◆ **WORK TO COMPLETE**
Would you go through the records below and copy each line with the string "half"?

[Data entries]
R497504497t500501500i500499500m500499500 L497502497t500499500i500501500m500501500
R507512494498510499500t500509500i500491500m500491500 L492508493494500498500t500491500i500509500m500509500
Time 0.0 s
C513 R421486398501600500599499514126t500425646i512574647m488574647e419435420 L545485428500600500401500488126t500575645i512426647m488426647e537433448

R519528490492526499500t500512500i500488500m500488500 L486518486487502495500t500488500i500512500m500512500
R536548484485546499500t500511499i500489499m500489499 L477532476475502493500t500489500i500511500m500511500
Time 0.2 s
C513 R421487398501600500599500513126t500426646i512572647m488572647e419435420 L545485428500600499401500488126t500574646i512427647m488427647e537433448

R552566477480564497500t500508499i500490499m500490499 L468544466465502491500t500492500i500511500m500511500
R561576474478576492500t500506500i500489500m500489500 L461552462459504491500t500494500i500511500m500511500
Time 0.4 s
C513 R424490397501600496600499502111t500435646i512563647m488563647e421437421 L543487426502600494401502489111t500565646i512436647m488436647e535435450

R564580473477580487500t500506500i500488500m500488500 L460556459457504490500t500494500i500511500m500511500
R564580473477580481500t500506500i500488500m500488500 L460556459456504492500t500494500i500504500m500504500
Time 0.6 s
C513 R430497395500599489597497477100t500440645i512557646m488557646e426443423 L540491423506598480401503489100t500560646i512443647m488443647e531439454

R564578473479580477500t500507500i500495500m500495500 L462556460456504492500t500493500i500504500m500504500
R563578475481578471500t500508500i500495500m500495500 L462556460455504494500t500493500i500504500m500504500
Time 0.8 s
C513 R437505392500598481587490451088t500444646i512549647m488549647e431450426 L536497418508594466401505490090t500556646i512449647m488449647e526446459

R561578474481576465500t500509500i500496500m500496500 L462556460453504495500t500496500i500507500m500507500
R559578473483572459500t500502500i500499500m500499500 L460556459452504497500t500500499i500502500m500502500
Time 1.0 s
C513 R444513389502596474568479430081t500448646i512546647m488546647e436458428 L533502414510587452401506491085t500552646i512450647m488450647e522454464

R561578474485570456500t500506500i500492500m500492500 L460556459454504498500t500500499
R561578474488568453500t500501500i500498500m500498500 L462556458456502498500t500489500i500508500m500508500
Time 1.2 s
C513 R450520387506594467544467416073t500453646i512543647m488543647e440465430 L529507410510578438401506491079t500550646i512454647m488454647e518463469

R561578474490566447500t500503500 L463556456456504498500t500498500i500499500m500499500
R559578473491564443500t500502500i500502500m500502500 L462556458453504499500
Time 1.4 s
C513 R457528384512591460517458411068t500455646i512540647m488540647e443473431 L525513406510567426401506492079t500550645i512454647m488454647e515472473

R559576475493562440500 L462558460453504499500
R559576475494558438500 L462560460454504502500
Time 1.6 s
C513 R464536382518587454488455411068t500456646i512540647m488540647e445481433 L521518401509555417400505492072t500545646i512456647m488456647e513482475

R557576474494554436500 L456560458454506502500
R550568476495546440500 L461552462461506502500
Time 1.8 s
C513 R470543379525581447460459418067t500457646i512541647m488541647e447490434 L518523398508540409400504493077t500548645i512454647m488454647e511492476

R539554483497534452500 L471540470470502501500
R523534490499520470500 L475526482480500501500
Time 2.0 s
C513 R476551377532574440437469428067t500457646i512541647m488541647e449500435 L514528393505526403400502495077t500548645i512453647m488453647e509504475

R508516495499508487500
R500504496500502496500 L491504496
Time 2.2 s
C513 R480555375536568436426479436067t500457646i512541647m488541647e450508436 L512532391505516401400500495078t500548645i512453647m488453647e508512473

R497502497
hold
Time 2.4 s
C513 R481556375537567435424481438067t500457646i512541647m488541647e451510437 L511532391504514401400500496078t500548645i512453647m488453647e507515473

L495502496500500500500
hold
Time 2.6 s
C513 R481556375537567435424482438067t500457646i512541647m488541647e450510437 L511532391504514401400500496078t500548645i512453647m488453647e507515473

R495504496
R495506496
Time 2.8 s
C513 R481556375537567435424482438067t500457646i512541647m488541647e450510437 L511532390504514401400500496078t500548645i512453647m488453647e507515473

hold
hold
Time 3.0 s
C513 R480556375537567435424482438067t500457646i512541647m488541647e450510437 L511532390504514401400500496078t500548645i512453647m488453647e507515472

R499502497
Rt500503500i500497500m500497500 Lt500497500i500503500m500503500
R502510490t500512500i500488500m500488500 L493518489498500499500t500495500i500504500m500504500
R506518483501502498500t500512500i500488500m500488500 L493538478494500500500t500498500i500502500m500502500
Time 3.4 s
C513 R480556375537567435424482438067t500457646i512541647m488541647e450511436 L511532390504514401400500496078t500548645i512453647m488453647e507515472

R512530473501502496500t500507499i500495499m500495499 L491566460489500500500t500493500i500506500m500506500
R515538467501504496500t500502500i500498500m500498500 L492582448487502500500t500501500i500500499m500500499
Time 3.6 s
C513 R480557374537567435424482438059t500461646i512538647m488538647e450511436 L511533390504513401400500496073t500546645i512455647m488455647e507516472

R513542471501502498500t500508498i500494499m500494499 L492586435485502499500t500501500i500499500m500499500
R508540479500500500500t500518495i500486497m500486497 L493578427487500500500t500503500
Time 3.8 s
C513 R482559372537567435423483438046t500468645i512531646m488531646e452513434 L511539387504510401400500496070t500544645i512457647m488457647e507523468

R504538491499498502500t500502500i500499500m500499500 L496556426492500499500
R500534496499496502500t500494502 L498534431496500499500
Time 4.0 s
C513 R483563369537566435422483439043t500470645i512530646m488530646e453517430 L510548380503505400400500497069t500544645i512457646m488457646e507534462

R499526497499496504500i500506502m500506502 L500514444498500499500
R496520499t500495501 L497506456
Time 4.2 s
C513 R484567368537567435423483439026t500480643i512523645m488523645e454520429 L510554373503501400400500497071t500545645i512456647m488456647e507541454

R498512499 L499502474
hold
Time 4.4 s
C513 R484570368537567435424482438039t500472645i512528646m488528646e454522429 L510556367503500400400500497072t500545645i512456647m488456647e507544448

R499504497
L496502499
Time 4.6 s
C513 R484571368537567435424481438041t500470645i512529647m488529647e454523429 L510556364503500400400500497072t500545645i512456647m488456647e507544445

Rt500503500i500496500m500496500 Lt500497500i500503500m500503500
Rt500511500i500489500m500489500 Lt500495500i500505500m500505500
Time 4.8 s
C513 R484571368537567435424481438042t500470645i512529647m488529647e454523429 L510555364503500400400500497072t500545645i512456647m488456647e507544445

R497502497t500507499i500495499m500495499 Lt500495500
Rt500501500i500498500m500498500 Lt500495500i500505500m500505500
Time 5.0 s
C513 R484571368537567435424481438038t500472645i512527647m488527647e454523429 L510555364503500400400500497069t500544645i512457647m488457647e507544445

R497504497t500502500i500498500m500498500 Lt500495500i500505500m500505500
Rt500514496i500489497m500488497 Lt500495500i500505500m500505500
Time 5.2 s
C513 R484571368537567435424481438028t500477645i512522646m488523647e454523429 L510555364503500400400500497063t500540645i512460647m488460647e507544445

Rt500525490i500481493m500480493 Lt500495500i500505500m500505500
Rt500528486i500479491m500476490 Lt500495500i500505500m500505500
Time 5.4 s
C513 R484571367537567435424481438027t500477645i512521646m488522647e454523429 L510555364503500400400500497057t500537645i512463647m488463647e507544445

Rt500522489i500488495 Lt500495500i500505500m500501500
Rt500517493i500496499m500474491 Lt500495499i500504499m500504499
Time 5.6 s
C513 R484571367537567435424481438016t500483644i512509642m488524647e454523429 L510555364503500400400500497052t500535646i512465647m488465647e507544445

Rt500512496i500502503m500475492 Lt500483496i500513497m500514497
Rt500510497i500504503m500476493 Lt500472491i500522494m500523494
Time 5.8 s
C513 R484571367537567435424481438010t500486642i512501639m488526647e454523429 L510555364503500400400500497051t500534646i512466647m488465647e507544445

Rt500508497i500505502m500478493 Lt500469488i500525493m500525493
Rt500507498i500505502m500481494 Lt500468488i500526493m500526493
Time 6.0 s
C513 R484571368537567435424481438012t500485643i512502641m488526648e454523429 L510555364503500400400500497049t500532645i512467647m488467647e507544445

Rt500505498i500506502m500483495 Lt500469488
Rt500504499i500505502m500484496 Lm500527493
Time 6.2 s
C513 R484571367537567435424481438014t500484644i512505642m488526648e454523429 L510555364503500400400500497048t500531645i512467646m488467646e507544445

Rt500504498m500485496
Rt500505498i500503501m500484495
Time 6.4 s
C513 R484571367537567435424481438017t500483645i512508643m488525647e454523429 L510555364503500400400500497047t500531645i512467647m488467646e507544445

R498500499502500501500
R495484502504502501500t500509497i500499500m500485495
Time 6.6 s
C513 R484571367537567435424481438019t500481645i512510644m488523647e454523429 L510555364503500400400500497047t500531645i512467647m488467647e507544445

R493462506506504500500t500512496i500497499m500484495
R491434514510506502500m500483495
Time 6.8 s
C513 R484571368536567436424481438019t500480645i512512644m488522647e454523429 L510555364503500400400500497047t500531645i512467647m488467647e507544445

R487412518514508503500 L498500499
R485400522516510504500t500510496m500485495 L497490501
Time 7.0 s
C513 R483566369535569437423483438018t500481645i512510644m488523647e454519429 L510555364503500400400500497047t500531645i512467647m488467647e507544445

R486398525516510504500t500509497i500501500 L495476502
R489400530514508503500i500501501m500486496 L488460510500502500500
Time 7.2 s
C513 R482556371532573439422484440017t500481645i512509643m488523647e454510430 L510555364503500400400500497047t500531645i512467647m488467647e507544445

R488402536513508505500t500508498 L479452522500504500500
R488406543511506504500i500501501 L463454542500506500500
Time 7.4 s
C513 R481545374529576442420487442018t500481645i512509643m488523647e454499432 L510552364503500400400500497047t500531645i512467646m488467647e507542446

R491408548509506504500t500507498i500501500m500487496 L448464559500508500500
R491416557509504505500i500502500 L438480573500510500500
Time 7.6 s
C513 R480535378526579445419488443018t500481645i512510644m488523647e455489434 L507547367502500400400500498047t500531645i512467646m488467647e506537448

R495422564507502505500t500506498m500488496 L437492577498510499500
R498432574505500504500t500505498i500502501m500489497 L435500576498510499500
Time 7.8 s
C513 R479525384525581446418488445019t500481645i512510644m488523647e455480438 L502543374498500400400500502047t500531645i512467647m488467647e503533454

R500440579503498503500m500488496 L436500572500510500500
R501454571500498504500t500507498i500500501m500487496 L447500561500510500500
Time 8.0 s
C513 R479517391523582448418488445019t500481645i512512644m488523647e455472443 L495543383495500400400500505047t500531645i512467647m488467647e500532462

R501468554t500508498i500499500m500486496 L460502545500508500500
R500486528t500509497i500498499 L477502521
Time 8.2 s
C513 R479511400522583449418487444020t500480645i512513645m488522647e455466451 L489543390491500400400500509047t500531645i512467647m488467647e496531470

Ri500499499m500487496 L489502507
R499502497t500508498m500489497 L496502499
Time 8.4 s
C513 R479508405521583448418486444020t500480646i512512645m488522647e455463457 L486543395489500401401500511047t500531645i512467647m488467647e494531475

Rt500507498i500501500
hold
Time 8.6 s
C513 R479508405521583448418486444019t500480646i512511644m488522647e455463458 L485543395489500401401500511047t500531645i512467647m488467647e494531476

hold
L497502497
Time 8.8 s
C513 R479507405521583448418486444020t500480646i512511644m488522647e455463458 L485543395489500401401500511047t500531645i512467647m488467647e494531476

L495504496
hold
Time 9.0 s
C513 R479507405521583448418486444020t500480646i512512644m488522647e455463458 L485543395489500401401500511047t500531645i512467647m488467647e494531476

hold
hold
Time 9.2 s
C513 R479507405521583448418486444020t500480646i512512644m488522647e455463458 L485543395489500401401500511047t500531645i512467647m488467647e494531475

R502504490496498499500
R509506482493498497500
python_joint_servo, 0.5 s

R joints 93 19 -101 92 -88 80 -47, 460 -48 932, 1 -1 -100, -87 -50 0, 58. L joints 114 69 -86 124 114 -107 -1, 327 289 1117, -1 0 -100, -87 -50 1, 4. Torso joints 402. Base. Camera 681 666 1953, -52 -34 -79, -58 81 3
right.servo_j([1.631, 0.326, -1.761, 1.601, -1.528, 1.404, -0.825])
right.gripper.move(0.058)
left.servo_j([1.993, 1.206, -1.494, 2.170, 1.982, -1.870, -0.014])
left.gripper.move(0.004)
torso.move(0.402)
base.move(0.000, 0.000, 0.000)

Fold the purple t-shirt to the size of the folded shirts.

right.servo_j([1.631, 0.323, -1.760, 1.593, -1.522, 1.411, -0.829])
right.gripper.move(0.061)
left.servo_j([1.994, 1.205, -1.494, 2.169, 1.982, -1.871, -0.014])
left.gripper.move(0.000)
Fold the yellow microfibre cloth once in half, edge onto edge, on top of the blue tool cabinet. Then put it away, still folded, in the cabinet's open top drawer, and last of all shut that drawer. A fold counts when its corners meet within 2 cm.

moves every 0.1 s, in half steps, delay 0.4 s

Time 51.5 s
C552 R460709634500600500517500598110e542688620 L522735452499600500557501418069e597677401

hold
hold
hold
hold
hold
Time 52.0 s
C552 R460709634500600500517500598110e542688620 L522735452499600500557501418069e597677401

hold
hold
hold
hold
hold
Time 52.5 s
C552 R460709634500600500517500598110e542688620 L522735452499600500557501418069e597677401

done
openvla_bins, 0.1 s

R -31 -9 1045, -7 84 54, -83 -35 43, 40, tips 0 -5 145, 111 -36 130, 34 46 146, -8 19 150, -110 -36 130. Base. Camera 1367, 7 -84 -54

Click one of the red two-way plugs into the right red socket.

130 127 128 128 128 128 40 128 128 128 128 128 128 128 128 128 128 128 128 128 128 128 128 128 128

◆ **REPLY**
Fold the yellow microfibre cloth once in half, edge onto edge, on top of the blue tool cabinet. Then put it away, still folded, in the cabinet's open top drawer, and last of all shut that drawer. A fold counts when its corners meet within 2 cm.
moves every 0.1 s, in half steps, delay 0.4 s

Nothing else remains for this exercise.